This use case focuses on developing and demonstrating an automated workflow that reduces the data management burden for Earth observation (EO) scientists by enabling on-demand access to pre-configured, cloud-optimised data cubes tailored to specific user access patterns. By automating common remote sensing operations such as NDVI trend analysis and SAR coherence using tools like Zarr, Dask, and xarray, the workflow allows users to efficiently perform time-series analyses without handling individual files, thus enabling them to focus on scientific interpretation rather than data preparation. The solution supports both recent EO datasets (e.g., Sentinel-2 L2A from 2024) and older, non-optimised datasets from previous years by providing reusable workflows that convert legacy data into the same cloud-native, time-series-ready format through automated preprocessing, chunking, and metadata harmonisation. Both the data hosted in the EODC data repository and the resulting data cubes will be made discoverable via the EOSC Matchmaker, and EODC’s processing services will be offered in the Catalogue of tools, allowing users to process data directly on the EODC cloud infrastructure
EODC Data Repository

About

Use Case Status Before Joining EOSC Data Commons
Running scientific analyses based on Earth Observation (EO) data at scale involves a significant data management burden for researchers. Large volumes of data from multiple sources must be located, downloaded, and prepared before analysis can begin. This preparation involves numerous pre-processing steps, including data format conversions, reprojection, atmospheric correction, cloud masking, and structuring data into consistent spatiotemporal formats to facilitate multi-sensor fusion and time-series analysis. Metadata is often incomplete or non-harmonised, limiting discoverability and interoperability. While the EODC repository already provides petabyte-scale storage alongside cloud computing and standardised access to EO datasets via a STAC26 interface, users must still perform several resource-intensive steps manually.
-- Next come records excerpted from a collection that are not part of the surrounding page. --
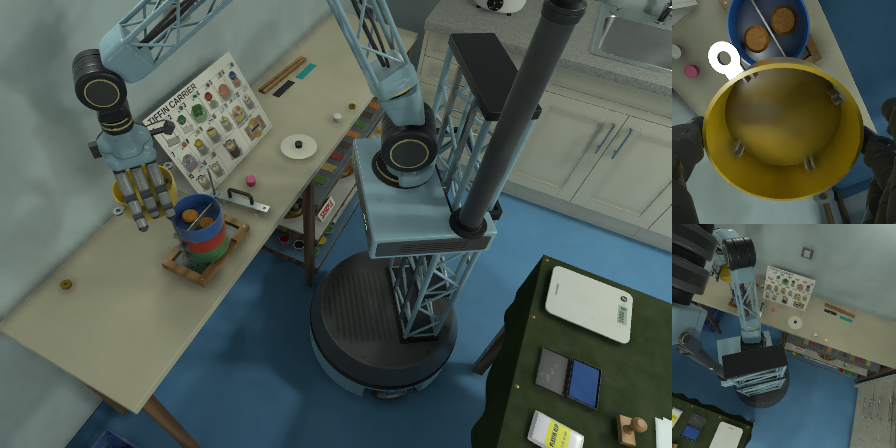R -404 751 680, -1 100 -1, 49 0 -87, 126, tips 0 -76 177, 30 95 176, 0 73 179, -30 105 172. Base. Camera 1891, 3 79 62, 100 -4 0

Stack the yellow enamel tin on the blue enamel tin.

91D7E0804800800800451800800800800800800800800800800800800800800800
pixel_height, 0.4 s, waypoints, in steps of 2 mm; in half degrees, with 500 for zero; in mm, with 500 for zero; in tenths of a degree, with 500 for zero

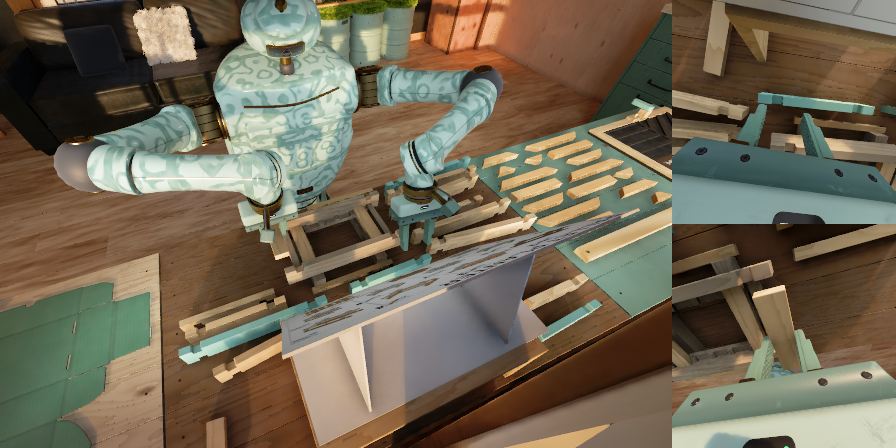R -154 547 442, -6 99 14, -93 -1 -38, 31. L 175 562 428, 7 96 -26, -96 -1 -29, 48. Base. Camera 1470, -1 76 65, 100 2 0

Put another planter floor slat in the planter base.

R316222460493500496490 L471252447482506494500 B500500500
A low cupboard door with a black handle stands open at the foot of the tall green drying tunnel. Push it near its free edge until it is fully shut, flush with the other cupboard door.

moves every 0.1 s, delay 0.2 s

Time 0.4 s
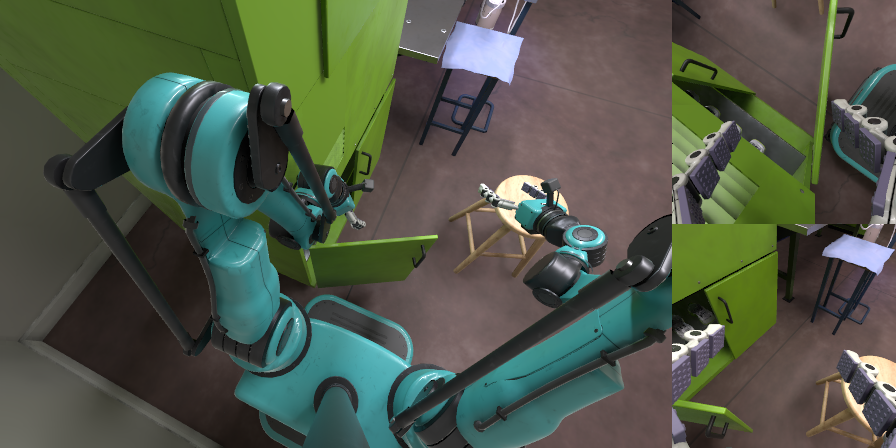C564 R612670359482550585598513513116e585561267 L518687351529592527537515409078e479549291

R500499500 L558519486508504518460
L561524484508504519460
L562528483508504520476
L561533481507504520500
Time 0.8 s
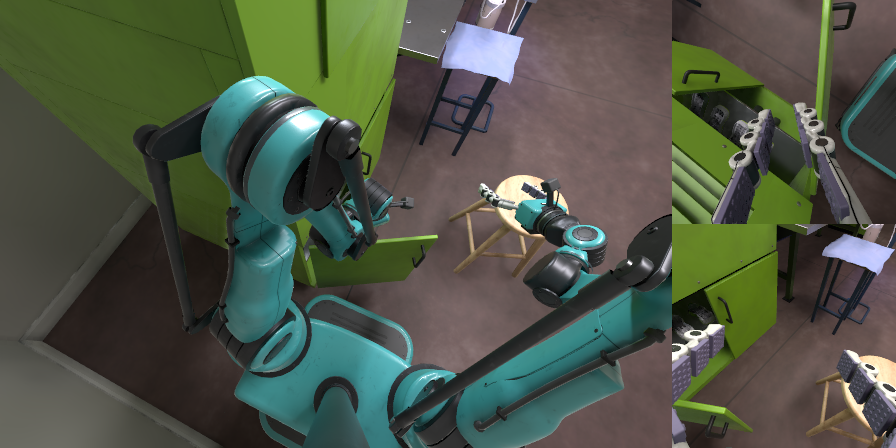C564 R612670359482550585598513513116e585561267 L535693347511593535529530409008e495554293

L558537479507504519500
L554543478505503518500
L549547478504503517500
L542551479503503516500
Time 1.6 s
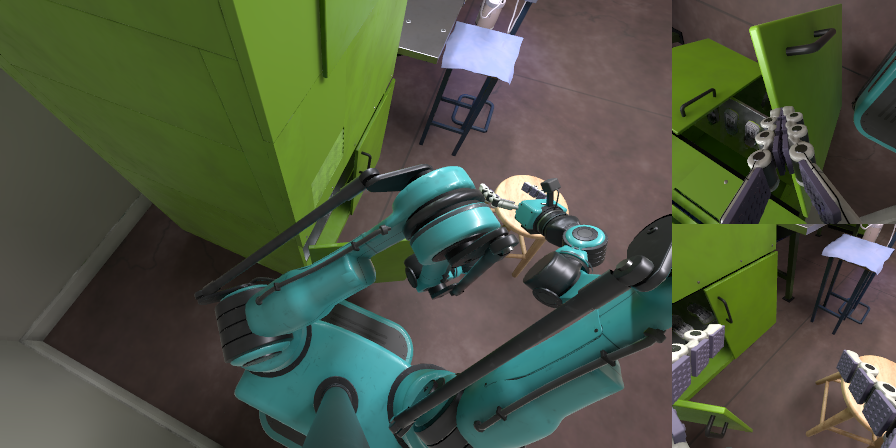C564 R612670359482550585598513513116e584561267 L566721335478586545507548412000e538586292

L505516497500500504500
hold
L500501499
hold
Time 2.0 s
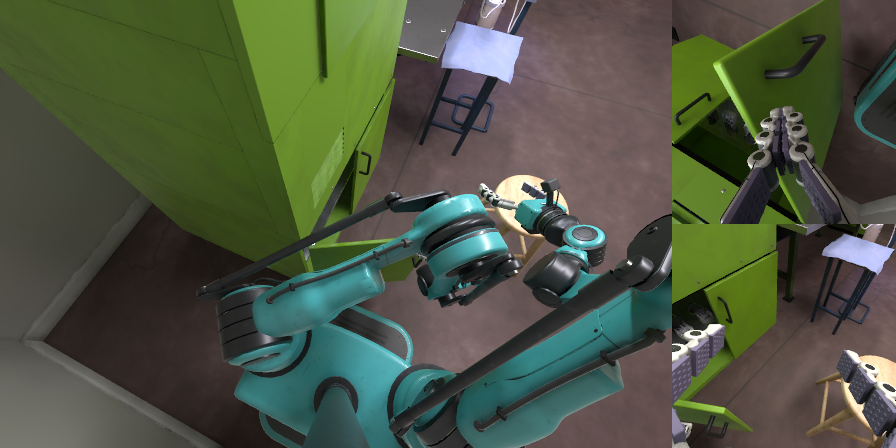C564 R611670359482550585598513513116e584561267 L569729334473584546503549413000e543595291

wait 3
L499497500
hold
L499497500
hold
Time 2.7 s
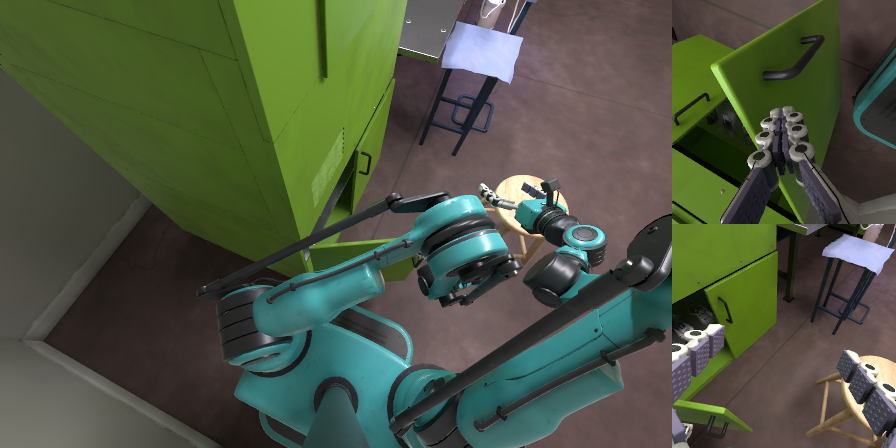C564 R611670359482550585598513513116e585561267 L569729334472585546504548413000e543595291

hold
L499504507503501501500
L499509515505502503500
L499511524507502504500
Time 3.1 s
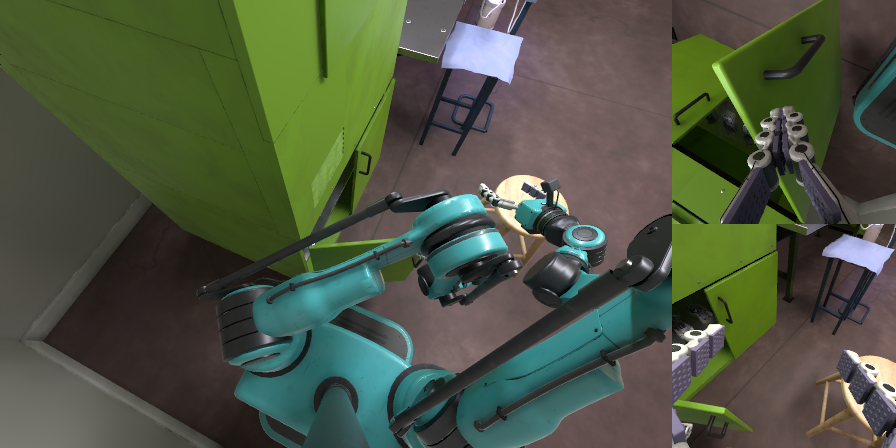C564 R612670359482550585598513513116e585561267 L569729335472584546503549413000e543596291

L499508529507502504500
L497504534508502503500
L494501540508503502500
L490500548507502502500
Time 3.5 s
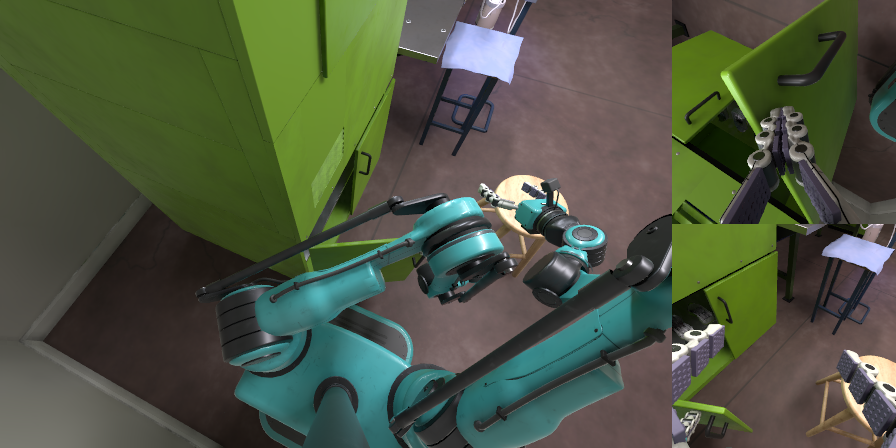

As EO data volumes continue to grow, this workflow becomes increasingly inefficient, diverting researchers’ time and resources away from scientific interpretation and towards repetitive technical tasks.
Objectives
- Develop automated workflows that generate on-demand, cloud-optimised EO data cubes tailored to user-defined spatial and temporal access patterns.
- Enable scalable and efficient time-series analysis of EO data using modern open-source tools such as xarray, Dask, and Zarr, integrated into user-preferred environments.
- Provide reusable workflows to convert legacy, non-optimised EO datasets into harmonised, cloud-native formats suitable for integration into ongoing analyses.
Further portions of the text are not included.